I've come to suspect that the super convenient package managers that all the "modern" languages have are at fault for this.

And you're giving what would be described as the exact opposite example to the parent post: why do node projects have hundreds of dependencies? Because those dependencies do exactly 1 thing most of the time (and usually pull in some other exactly 1 thing dependencies to do it).
That may be true in Node, but as a counter example, in Ruby, I saw dependencies creep into projects where there would be some minor point like "I need to do X" and that's done by library Y. In addition, Gem Y does A, B, C and D. In order to do all that it drags in several dependencies which are not directly needed. When you actually look at X, you realize it's not that difficult to do yourself. So at what point should you just write the functionality yourself and at what point do you rely on external libraries (and any baggage they can bring with them.) You have to maintain that code (even if it is fairly trivial), but you then have to maintain your dependency (keeping the gem up to date, maybe making small code changes to accommodate breaking changes in the gem). It can be a real mess.
Dart makes a decent argument for a smarter compiler. They've implemented "Tree Shaking" in their compiler: essentially cross-library dead code elimination.

This would probably be quite tricky in Java land where reflection does add new entry points, but it could be used to solve the problem of "I only need this one function from this library, don't compile in anything else".

I was personally quite surprised when I ported from code from Node to Java/Groovy and the resulting shaded JAR was > 70MB, I think at some point it peaked above 110MB. I don't know what I changed, but it's down to 35MB now. But the code that we've written in house on that codebase boils down to 1MB. But besides figuring out that I don't want to make local builds I scp to staging (because scp is terrible), these numbers are all completely equivalent for writing server-side software that runs on dedicated machines.

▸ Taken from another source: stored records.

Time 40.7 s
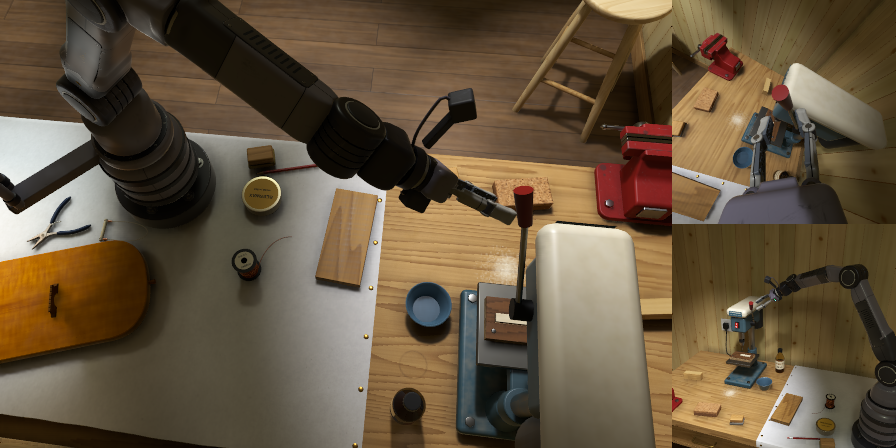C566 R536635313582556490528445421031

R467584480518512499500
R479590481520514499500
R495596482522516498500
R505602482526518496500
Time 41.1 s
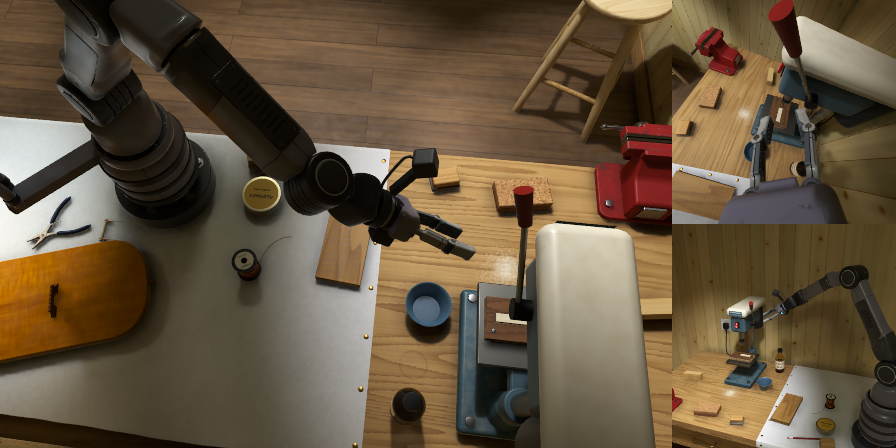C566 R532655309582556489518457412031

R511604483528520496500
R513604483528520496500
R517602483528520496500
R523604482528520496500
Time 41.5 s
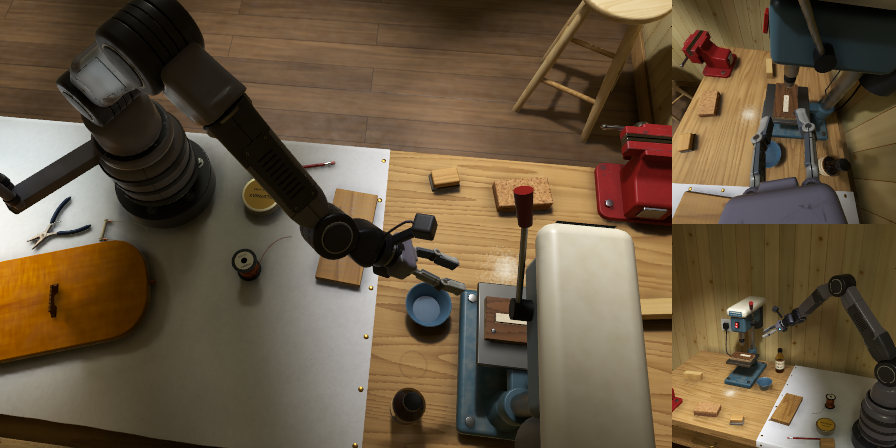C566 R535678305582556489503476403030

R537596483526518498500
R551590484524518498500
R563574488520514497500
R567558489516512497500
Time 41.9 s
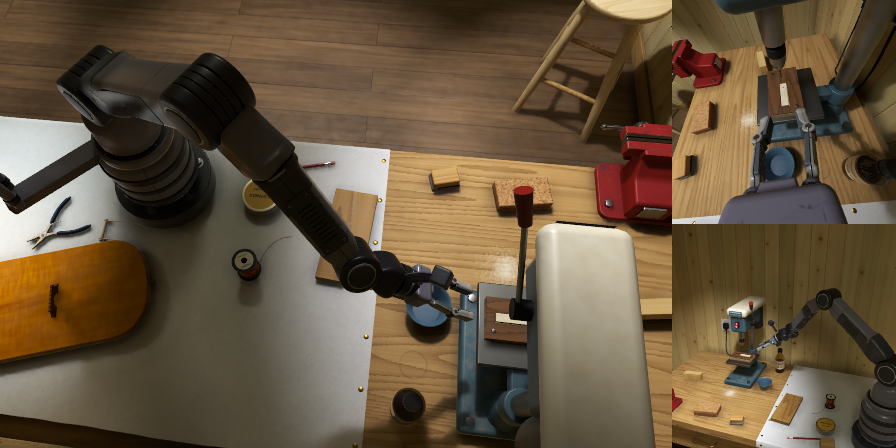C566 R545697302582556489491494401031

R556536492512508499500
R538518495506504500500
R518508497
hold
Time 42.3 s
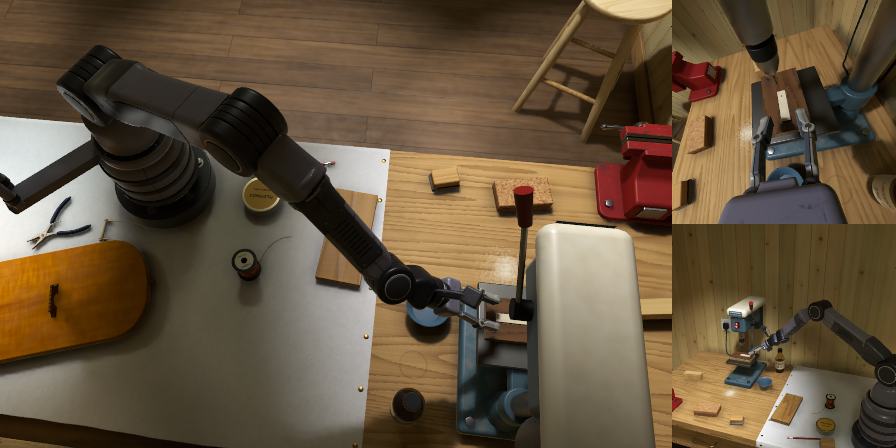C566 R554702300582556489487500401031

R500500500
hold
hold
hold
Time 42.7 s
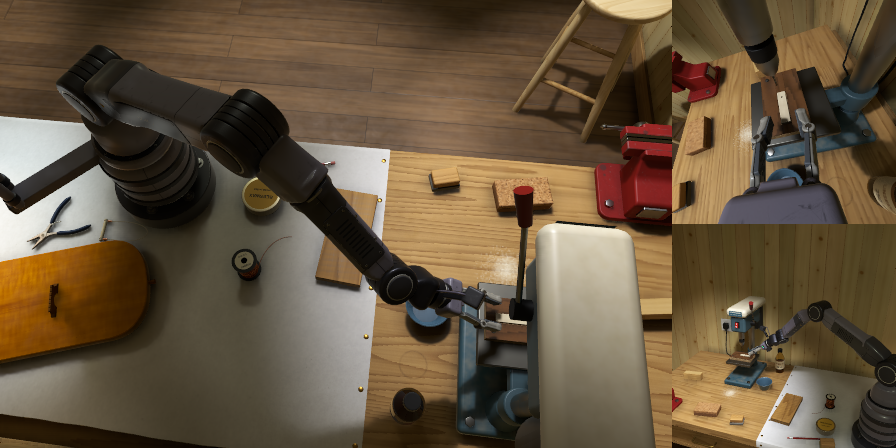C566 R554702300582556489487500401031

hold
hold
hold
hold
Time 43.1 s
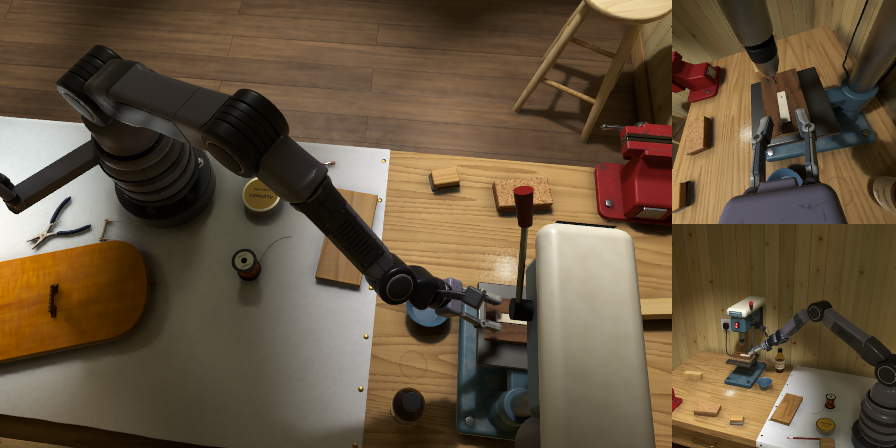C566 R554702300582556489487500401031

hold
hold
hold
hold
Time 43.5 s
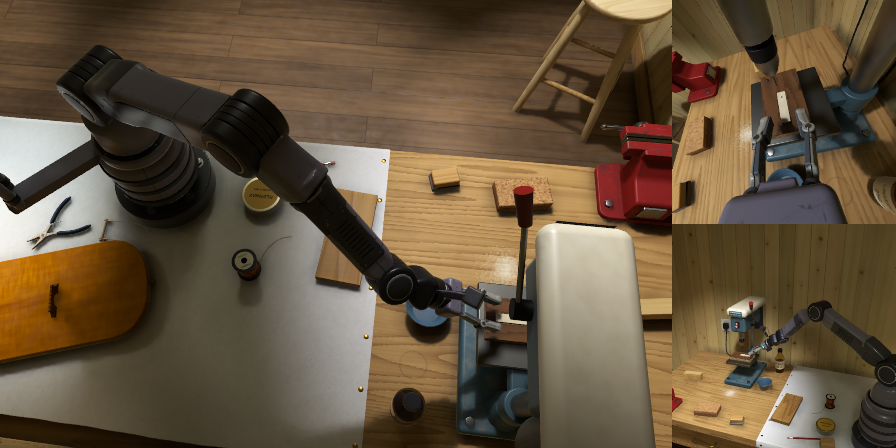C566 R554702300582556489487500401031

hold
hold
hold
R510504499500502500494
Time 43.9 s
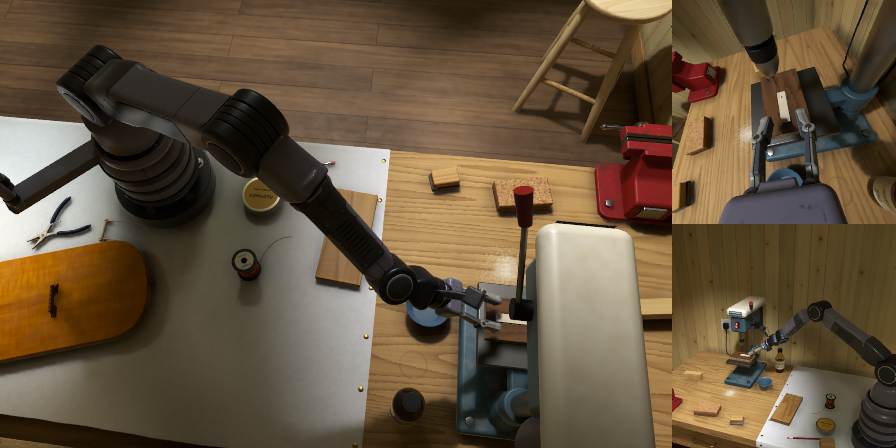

We could certainly make it more efficient, but there's exactly zero business case for it.

You can only tree-shake a whole program compilation, but then you cannot use compilation units, modules and modularity efficiently. You have to choose one or the other.

Every normal compiler implements simple (i.e. module level) dead-code elimination already.

EDIT: Of course you could use static libs, which does pull in only used symbols, but then you cannot share them across apps and update independently.

I implemented a tree shaker for my lisp and was very happy with it, esp. for delivery. Like Go does it nowadays.

Right, I guess I wasn't clear, this was a shaded/fat jar, so it had all its dependencies included statically.

I feel like our computing infrastructure has gotten to the point that dynamically linked libraries are no longer a good choice. I think dynamic linking has only caused us problems at work (devs install Node deps on the staging server, forget to tell ops, service crashes when deployed in prod), and the memory/disk/transfer overhead are practically irrelevant at this point. The only remaining reason to have dynamic libs is the idea that they can be updated without help from upstream, but that really only works if the software is compatible with the latest libraries, which isn't always true.

Supposedly ProGuard has some cross-module dead code elimination for JARs, but I haven't tried it: http://proguard.sourceforge.net/

> I ported from code from Node to Java/Groovy

How much of that was Java's fault and how much Groovy's, I wonder?

Given my own code was only 1MB total, neither. 97% of the size was from external dependencies. FWIW, it was a "shaded" jar that had all its dependencies linked in statically.
A good article a while back looked at common unix utilities, comparing the size of commands like cp from the 1980's to the present. Most of the bloat had to do with features that almost nobody ever uses.

That was actually a talk called "Bloat: How and Why UNIX Grew Up (and Out)": https://www.youtube.com/watch?v=Nbv9L-WIu0s

Well worth a viewing.

We can write tools that stop using idiotic ideas like dynamic libraries and only link in symbols that apps need.

If you only use one or two features out of a lib, why are you dynamically linking them in? If you do a static link, the linker can at least remove most of the bloat you don't use.